Walt Disney last year awarded Bob Iger a $10 million deal to advise his successor, Bob Chapek, even though the two media company executives were hardly on terms.
Iger, who ran Disney for 15 years, shook up Hollywood by returning to the company this week as CEO after his chosen heir was Chapek. He was overthrown in an internal revolution.
Iger’s reappointment ended an 11-month stint outside of Disney in which the former CEO pursued other interests but remained loosely associated with his old employer through a “consulting services” agreement.
Under terms disclosed in Disney filings, Iger was given $2 million annually through the end of 2026 for advice “on such matters as his successor as CEO may from time to time request.”
Disney said the five-year consulting services deal will give the company “access to Mr. Iger’s unique skills, knowledge and experience with the media and entertainment business.”
But by the time of his departure, Eiger’s relationship with Šape had deteriorated badly, and Eiger expressed his frustration to his friends that his successor had not sought his advice at crucial moments.
This involved Disney’s failed response to a Florida law regulating what teachers can say about LGBT+ issues, said a former Disney executive with Iger.
They said, “Egger never forgave Šapek for the way Šapek distanced himself and took control of the company.” “In some ways, Egger thought he would still be the coach. Tchepek was not willing.”

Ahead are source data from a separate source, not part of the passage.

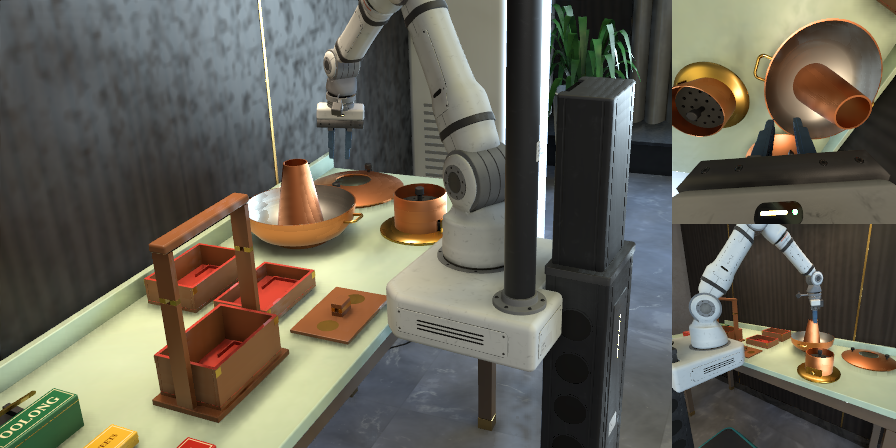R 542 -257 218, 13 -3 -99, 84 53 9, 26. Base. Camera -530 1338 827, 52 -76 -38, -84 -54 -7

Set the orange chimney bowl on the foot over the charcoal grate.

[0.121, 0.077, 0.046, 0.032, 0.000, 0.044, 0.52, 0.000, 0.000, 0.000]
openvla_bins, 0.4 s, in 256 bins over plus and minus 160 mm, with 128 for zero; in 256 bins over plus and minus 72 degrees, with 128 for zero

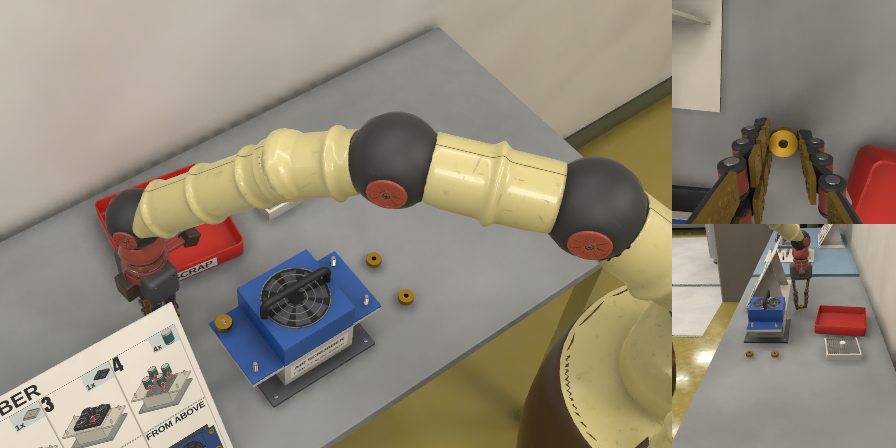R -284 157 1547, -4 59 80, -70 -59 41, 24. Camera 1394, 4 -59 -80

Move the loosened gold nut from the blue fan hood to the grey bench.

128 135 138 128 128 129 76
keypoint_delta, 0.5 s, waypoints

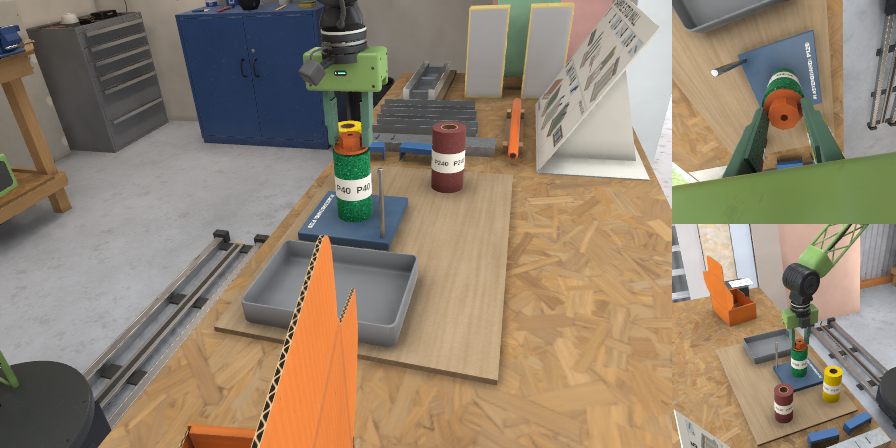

Disney declined to comment on the services Iger rendered after he left the company.
While seven-figure advisory deals for former CEOs are rare in Europe, some US firms use such arrangements. Disney also agreed to continue paying Iger’s security costs as a former employee, which totaled about $750,000 a year.
Disney didn’t say if Iger’s $2 million required minimal consulting advice, but the contract includes monthly and annual “maximum time commitments” of indefinite duration.
Iger’s return to Disney as CEO was on a reduced salary package, which includes a $1 million base salary, $1 million target bonus, and $25 million in stock awards. This compares to an average salary of about $47 million over the past five years as CEO.
“He basically took a 40 per cent pay cut … he has to love the job, love the company or see a lot of upside in it,” said Tom Gosling, an executive fellow at London Business School who founded the executive wages practice at PricewaterhouseCoopers. Share price. Maybe all three.”
Disney, in corporate papers announcing the management change, said Iger’s consulting arrangements would be paused while he served as CEO and resume when he left the company.